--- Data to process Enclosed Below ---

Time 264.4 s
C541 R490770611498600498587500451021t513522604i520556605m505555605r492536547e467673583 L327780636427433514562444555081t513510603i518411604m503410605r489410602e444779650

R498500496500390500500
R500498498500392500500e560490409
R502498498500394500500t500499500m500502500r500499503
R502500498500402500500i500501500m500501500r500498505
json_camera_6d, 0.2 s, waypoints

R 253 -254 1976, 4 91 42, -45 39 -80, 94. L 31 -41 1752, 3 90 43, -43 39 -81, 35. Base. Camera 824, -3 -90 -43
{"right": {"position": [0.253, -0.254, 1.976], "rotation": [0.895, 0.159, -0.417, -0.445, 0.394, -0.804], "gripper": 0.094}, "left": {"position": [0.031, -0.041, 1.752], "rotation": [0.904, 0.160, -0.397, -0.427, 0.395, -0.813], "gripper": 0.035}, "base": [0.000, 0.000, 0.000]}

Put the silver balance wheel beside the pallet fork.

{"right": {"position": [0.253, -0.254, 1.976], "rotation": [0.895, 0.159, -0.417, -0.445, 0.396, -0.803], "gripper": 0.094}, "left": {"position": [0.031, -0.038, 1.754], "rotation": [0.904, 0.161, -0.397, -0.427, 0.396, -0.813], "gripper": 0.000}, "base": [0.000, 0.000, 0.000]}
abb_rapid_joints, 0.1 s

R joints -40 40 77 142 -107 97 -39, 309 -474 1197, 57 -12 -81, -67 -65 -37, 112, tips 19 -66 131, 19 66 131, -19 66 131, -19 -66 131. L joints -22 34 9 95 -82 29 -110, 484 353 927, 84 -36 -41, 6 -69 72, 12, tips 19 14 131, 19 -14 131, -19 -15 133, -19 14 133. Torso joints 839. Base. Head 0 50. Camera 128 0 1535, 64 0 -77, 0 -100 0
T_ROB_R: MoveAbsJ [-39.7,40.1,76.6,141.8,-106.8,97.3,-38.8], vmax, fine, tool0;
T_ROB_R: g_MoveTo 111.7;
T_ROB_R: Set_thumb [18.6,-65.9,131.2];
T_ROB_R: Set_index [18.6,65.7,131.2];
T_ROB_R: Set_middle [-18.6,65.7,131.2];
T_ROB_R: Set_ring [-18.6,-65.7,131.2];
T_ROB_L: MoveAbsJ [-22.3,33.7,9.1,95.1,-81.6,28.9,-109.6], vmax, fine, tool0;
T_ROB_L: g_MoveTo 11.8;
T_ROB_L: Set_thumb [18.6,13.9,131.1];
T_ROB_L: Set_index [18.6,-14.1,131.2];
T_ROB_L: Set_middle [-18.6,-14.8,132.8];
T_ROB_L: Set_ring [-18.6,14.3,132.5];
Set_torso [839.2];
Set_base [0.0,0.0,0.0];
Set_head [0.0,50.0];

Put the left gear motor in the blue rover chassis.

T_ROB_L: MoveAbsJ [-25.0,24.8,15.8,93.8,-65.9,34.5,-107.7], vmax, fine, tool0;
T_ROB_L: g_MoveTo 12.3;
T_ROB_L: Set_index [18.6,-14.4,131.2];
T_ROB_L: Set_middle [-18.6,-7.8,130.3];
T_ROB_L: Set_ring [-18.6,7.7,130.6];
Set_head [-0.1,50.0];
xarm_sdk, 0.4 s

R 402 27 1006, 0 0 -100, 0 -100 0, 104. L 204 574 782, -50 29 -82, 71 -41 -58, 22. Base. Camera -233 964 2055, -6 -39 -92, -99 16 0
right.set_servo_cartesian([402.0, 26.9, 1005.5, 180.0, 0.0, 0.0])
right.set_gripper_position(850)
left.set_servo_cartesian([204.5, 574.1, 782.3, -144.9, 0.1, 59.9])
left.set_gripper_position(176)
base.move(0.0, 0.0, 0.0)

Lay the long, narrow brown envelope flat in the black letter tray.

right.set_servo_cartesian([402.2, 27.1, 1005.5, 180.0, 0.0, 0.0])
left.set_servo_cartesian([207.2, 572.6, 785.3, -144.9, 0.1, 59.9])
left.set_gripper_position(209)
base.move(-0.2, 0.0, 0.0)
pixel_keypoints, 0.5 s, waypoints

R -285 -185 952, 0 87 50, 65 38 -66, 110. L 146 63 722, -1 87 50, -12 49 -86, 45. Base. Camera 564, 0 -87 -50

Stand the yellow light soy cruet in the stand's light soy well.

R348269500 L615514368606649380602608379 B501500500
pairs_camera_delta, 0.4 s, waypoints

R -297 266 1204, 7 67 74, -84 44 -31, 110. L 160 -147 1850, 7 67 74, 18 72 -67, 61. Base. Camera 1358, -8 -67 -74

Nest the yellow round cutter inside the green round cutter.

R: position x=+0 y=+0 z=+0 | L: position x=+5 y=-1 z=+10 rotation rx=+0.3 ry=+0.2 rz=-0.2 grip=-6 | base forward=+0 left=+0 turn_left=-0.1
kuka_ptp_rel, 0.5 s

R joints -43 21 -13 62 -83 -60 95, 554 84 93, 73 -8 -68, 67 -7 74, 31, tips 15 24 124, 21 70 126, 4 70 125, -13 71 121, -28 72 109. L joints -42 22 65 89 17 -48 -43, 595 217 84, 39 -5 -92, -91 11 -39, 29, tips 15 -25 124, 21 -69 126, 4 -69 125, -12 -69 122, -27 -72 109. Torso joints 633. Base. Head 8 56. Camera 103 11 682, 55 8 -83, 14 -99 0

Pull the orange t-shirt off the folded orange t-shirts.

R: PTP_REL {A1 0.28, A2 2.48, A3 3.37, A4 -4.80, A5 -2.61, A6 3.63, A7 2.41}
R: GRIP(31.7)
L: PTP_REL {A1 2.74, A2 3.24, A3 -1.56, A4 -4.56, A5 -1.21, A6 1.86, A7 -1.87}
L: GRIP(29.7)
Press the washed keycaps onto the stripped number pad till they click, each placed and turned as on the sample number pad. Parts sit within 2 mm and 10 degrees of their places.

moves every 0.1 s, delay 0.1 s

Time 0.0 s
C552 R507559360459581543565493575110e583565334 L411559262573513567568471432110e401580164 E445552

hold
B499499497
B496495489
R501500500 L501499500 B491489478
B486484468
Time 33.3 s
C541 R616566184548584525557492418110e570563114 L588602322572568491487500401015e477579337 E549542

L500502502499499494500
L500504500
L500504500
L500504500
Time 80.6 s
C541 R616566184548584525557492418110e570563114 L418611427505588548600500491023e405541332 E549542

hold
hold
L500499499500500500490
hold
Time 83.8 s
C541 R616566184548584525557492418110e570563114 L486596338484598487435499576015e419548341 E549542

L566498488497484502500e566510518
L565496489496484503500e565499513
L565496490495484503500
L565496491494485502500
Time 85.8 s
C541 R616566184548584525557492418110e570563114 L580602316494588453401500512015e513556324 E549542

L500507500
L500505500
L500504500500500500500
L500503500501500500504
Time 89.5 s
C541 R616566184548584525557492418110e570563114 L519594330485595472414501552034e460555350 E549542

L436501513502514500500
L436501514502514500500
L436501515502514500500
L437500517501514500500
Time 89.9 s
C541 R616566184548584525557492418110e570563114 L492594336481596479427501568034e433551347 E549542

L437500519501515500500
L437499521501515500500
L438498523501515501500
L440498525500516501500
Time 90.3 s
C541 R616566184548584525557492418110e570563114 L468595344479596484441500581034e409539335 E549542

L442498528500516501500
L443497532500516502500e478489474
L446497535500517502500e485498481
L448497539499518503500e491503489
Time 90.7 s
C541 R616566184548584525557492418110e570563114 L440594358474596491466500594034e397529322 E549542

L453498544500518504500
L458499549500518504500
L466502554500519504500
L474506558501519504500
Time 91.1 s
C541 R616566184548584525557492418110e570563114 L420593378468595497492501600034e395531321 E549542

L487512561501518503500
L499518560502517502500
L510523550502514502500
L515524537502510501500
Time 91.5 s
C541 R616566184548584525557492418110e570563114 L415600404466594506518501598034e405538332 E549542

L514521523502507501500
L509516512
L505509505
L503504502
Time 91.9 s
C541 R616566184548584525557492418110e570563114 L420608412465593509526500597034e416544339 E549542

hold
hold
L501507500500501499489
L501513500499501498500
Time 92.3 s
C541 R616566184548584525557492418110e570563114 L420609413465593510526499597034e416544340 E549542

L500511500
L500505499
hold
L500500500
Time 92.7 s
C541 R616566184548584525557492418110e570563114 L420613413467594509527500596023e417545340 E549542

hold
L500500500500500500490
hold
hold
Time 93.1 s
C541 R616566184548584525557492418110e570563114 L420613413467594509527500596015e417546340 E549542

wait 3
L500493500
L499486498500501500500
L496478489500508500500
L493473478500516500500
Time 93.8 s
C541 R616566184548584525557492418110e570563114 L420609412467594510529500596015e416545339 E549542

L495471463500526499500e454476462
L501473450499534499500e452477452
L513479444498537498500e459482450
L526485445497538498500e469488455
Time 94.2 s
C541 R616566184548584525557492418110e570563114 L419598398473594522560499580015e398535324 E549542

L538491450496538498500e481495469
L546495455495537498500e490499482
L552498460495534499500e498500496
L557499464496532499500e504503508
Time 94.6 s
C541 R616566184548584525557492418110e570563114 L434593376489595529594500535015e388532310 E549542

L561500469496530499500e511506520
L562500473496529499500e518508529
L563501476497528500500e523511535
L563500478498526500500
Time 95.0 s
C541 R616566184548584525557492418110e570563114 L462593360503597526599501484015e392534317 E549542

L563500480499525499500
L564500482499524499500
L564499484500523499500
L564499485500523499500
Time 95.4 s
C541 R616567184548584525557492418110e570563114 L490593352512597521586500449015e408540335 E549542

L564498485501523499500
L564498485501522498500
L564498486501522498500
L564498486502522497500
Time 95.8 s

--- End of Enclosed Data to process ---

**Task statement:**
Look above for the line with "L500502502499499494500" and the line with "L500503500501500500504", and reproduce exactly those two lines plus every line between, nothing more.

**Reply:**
L500502502499499494500
L500504500
L500504500
L500504500
Time 80.6 s
C541 R616566184548584525557492418110e570563114 L418611427505588548600500491023e405541332 E549542

hold
hold
L500499499500500500490
hold
Time 83.8 s
C541 R616566184548584525557492418110e570563114 L486596338484598487435499576015e419548341 E549542

L566498488497484502500e566510518
L565496489496484503500e565499513
L565496490495484503500
L565496491494485502500
Time 85.8 s
C541 R616566184548584525557492418110e570563114 L580602316494588453401500512015e513556324 E549542

L500507500
L500505500
L500504500500500500500
L500503500501500500504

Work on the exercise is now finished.